Talking/writing about these things helps though

Is it some sort of the therapy for the mind? I mean we feel much relaxed when we do this. Like writing about our own bad actions and the wrong actions leads to some of the really peaceful state afterwards. I can't say this works for all but kind of helps to most.

I actually feel that yhe way you share what you are going through with us will help you to focus on thinking about the solutions and people can even profer some solutions to you
At the same time, people get better when telling others what they are going through

Well, I have a diary. When I am too overcharged with anxiety due a discussion I write it down because I have noticed, being anxious and doing things while being anxious tend to make human stuff a little worse. So it helps me vent the excess so we can talk calmly and even lovingly about issues in search for a solution instead of someone to blame.

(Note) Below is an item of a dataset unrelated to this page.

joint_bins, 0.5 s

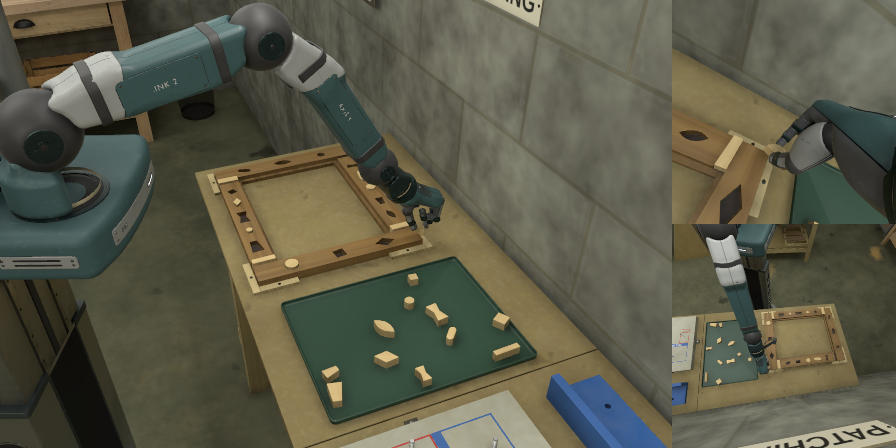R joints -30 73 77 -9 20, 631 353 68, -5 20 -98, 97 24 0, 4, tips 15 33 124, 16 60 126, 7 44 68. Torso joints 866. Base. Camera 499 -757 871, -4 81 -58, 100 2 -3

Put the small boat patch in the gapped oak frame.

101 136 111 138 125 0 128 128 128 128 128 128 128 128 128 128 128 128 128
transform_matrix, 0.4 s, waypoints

Dealing with stroke can be very hard, have seen thousands of peoples even close family members suffering from it, and i must say, its really some deadly disease. With a couple of positive thoughts and faith am sure you're fill whole again

Better... not worse in most cases I bet.

Like a Snow Flake no two strokes are alike.??

I guess that is an accurate way of describing it? Not really funny but true.

I hope it is just noise. We do not need anything troubling happening.